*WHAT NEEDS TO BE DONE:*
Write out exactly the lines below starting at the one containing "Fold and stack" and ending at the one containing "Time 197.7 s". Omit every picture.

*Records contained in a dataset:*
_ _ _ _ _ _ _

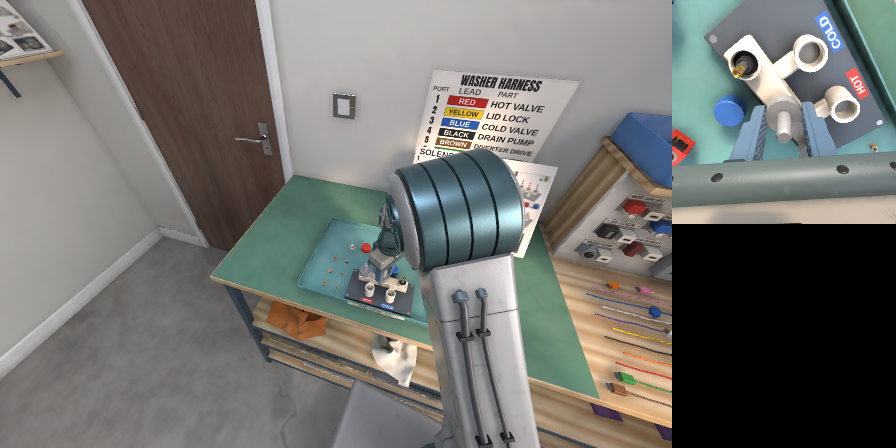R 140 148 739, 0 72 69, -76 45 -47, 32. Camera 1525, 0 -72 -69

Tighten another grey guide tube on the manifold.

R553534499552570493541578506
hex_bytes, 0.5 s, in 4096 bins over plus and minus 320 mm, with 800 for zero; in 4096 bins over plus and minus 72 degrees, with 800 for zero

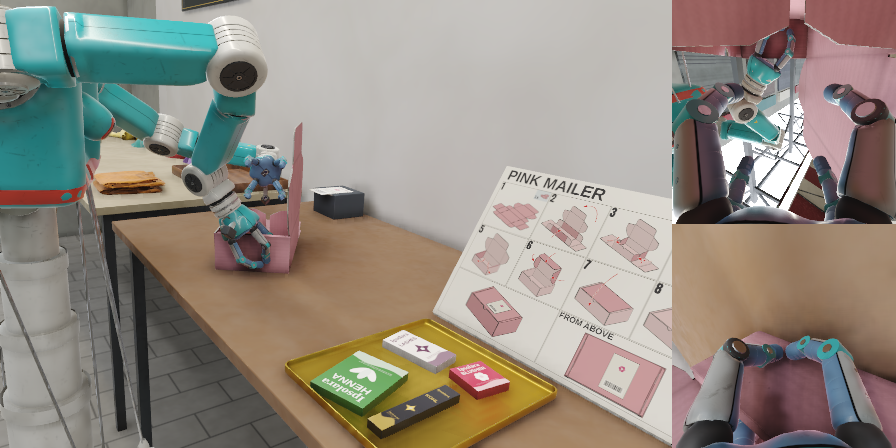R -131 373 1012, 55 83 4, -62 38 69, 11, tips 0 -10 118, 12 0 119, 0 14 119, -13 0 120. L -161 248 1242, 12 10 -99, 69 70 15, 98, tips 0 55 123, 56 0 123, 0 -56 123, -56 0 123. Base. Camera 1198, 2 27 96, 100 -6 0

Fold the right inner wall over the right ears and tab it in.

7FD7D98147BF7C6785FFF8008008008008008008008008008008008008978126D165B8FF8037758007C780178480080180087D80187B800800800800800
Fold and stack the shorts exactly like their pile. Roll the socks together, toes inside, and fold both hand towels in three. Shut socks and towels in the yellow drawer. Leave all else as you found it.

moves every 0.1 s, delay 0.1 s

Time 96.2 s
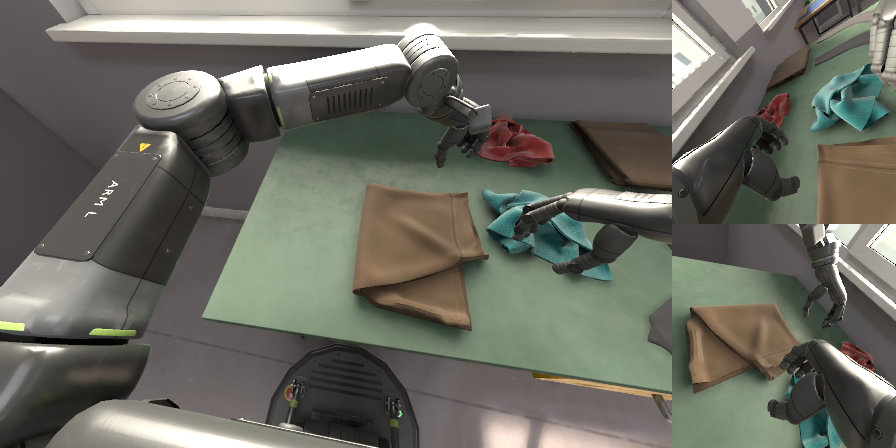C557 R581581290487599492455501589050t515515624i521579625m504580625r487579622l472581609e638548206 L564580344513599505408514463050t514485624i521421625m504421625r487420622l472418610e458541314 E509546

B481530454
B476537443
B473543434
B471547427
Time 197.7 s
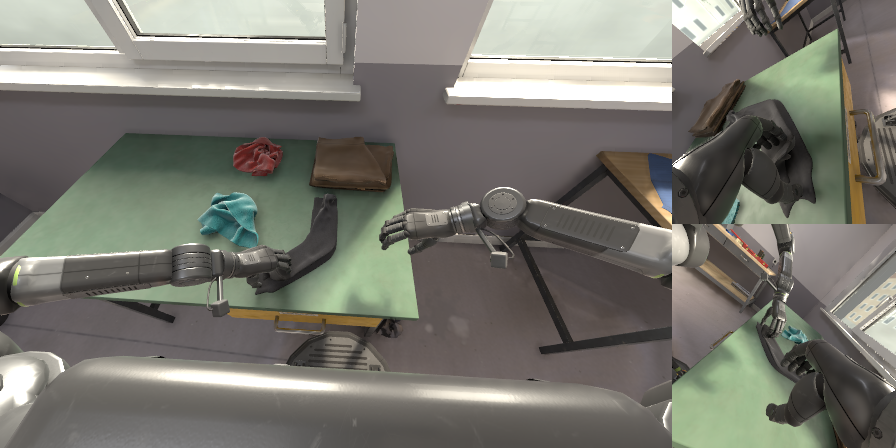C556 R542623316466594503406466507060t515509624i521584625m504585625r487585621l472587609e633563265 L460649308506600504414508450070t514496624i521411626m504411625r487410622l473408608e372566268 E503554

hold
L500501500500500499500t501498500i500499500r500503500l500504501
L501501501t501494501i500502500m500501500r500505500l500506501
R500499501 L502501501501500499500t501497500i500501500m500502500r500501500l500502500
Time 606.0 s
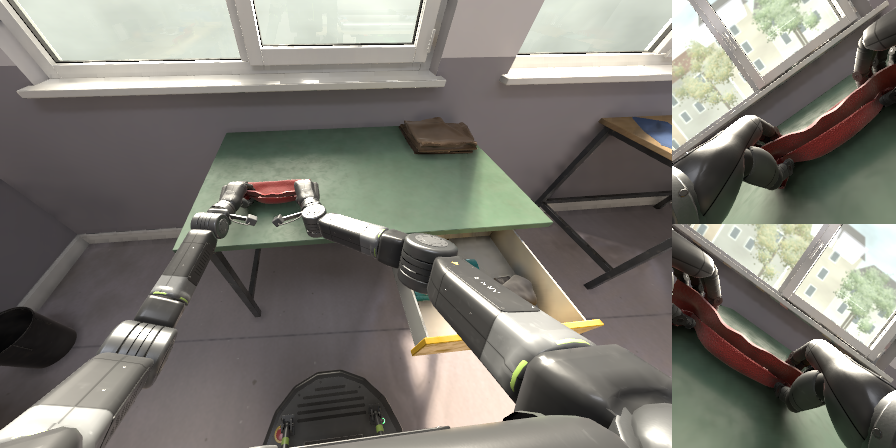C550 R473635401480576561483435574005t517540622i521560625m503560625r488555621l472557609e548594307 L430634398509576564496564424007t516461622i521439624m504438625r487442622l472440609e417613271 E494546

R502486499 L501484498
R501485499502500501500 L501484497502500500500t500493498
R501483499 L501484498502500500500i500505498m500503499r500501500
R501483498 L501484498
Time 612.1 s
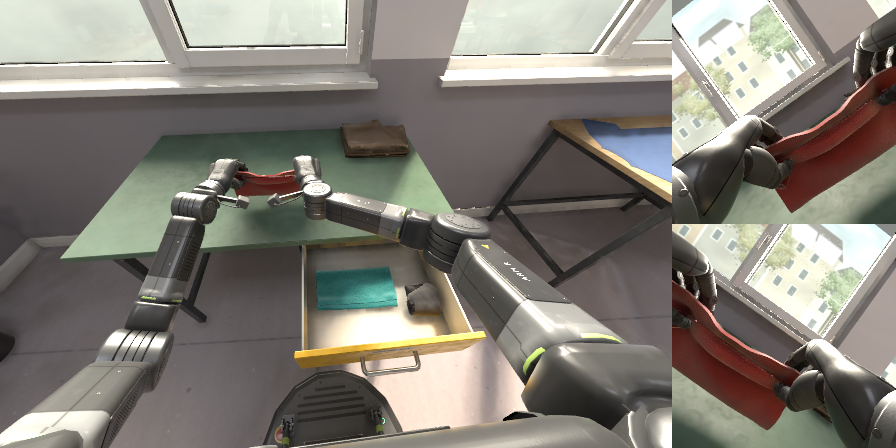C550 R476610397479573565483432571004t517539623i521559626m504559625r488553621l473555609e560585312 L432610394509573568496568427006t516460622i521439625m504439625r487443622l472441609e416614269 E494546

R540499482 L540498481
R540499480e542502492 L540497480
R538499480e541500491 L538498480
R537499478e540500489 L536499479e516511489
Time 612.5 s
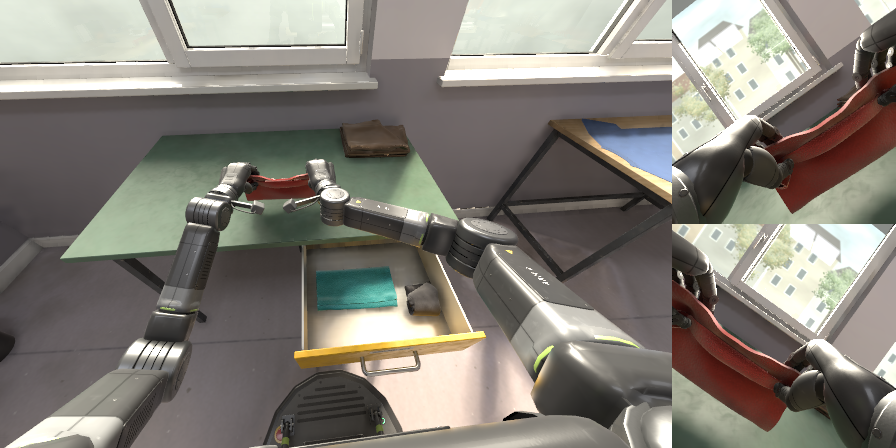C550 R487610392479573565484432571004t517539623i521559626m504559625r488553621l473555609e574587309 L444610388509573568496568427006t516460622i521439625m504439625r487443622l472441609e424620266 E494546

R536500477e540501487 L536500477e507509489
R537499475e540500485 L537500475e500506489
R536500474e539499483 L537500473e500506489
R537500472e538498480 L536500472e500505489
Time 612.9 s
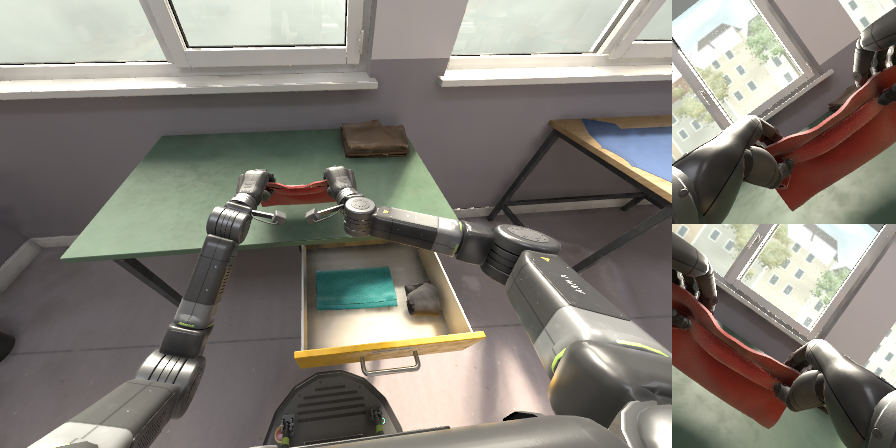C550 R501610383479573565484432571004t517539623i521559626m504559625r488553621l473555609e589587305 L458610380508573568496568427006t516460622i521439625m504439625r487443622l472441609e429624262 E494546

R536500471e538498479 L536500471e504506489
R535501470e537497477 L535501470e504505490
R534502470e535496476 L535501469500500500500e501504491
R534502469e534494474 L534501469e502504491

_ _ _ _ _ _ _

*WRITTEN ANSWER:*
Fold and stack the shorts exactly like their pile. Roll the socks together, toes inside, and fold both hand towels in three. Shut socks and towels in the yellow drawer. Leave all else as you found it.

moves every 0.1 s, delay 0.1 s

Time 96.2 s
C557 R581581290487599492455501589050t515515624i521579625m504580625r487579622l472581609e638548206 L564580344513599505408514463050t514485624i521421625m504421625r487420622l472418610e458541314 E509546

B481530454
B476537443
B473543434
B471547427
Time 197.7 s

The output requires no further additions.